If you want to be able to quickly tell the quality of an open source project, see how easy it is to follow the directions to even produce an executable. Most open source projects have shitty docs on how to even compile it.

Re:Bogus argument

[donaldm]

There are very talented people that can hide things in only a few lines of code. See http://ioccc.org/ [ioccc.org] for some examples that will make your skin crawl.
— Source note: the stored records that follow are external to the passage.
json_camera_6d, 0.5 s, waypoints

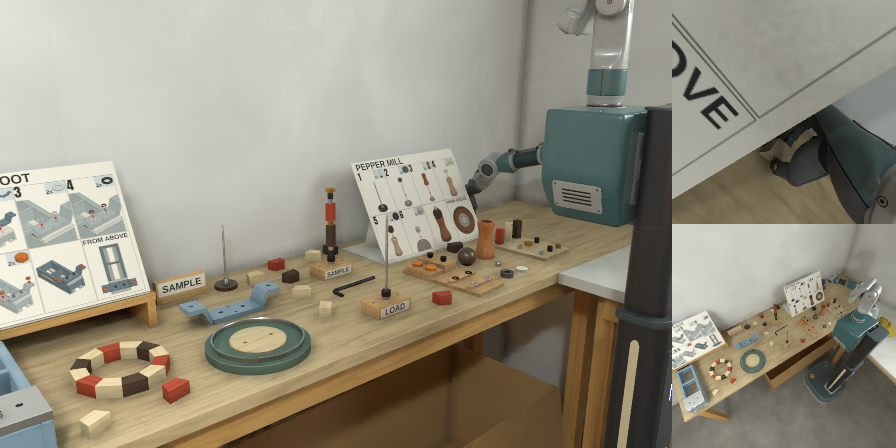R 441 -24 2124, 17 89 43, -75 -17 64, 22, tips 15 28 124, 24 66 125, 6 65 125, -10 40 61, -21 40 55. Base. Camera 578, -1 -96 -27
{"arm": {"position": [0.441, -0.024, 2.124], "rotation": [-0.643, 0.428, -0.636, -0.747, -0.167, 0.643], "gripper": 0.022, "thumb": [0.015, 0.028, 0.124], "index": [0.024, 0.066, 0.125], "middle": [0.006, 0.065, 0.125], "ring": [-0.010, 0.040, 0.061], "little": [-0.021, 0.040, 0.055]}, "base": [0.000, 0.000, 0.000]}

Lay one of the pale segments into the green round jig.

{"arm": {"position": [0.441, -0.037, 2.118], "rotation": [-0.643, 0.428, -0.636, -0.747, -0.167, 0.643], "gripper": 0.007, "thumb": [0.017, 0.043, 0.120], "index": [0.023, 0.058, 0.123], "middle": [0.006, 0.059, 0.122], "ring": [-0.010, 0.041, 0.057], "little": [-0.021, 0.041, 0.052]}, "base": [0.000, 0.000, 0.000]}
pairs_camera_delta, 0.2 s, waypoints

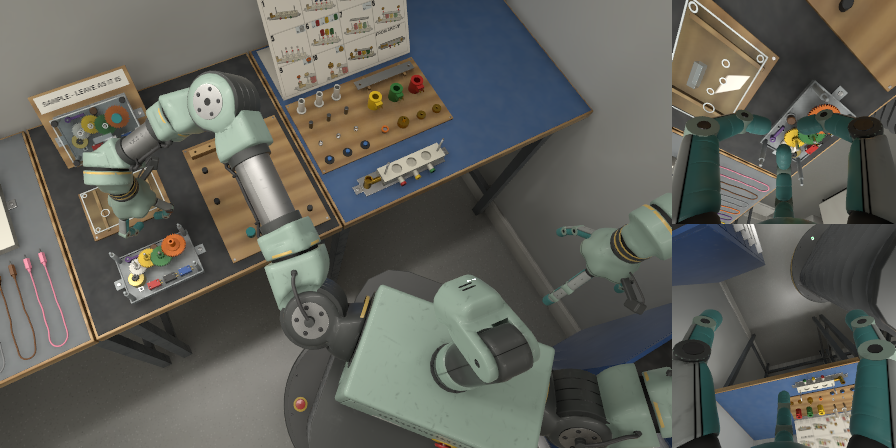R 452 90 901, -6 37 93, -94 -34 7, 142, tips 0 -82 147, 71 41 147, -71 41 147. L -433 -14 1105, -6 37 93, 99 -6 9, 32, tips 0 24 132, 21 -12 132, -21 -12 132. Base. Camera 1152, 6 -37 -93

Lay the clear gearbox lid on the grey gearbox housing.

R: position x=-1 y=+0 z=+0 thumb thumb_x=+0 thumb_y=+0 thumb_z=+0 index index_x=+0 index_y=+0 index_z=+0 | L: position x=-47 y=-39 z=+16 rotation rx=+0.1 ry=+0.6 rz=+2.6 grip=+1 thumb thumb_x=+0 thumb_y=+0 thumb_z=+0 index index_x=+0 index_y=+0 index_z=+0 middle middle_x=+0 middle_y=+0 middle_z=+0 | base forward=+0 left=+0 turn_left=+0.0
True, but any programmer that works in a Professional way should document their code so that it is maintainable. Those programmers that think that their code should be hard to read because that is a good way of keeping their job eventually come down to earth with a thud when their manager tells them that "The door is over there, please watch your fingers on the way out". Usually hard to read code is thrown out and a fresh start is made since it sometimes is so much quicker to do this especially if the System Designer (not the programmer) has documented the concept properly. On a more serious note companies that don't have well documented overview design and code are asking for trouble down the time line.